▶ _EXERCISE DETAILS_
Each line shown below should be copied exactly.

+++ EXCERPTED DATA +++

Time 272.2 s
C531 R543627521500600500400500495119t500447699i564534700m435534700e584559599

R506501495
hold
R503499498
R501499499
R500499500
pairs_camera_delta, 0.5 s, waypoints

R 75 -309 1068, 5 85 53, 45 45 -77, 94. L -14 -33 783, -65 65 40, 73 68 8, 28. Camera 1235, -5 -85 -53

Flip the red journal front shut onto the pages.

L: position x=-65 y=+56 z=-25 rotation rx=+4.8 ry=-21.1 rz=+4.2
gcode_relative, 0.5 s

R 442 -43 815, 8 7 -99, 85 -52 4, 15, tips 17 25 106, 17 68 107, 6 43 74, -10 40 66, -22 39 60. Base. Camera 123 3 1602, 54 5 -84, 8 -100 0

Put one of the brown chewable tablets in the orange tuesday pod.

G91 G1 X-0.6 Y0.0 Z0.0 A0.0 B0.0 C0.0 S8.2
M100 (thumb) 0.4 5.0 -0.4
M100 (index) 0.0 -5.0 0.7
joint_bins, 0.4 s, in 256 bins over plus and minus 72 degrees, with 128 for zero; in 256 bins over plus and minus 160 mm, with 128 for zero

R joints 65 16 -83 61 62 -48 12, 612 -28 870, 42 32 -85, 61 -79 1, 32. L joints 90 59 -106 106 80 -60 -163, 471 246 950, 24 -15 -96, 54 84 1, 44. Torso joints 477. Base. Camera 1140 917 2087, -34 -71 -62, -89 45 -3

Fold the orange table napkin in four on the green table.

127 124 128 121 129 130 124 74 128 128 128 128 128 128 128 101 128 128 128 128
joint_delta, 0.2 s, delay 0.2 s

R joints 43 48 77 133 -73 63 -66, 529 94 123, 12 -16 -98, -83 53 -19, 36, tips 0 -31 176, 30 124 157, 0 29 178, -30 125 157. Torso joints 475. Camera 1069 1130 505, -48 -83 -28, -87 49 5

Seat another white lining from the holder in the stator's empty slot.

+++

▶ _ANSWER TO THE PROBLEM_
Time 272.2 s
C531 R543627521500600500400500495119t500447699i564534700m435534700e584559599

R506501495
hold
R503499498
R501499499
R500499500
pairs_camera_delta, 0.5 s, waypoints

R 75 -309 1068, 5 85 53, 45 45 -77, 94. L -14 -33 783, -65 65 40, 73 68 8, 28. Camera 1235, -5 -85 -53

Flip the red journal front shut onto the pages.

L: position x=-65 y=+56 z=-25 rotation rx=+4.8 ry=-21.1 rz=+4.2
gcode_relative, 0.5 s

R 442 -43 815, 8 7 -99, 85 -52 4, 15, tips 17 25 106, 17 68 107, 6 43 74, -10 40 66, -22 39 60. Base. Camera 123 3 1602, 54 5 -84, 8 -100 0

Put one of the brown chewable tablets in the orange tuesday pod.

G91 G1 X-0.6 Y0.0 Z0.0 A0.0 B0.0 C0.0 S8.2
M100 (thumb) 0.4 5.0 -0.4
M100 (index) 0.0 -5.0 0.7
joint_bins, 0.4 s, in 256 bins over plus and minus 72 degrees, with 128 for zero; in 256 bins over plus and minus 160 mm, with 128 for zero

R joints 65 16 -83 61 62 -48 12, 612 -28 870, 42 32 -85, 61 -79 1, 32. L joints 90 59 -106 106 80 -60 -163, 471 246 950, 24 -15 -96, 54 84 1, 44. Torso joints 477. Base. Camera 1140 917 2087, -34 -71 -62, -89 45 -3

Fold the orange table napkin in four on the green table.

127 124 128 121 129 130 124 74 128 128 128 128 128 128 128 101 128 128 128 128
joint_delta, 0.2 s, delay 0.2 s

R joints 43 48 77 133 -73 63 -66, 529 94 123, 12 -16 -98, -83 53 -19, 36, tips 0 -31 176, 30 124 157, 0 29 178, -30 125 157. Torso joints 475. Camera 1069 1130 505, -48 -83 -28, -87 49 5

Seat another white lining from the holder in the stator's empty slot.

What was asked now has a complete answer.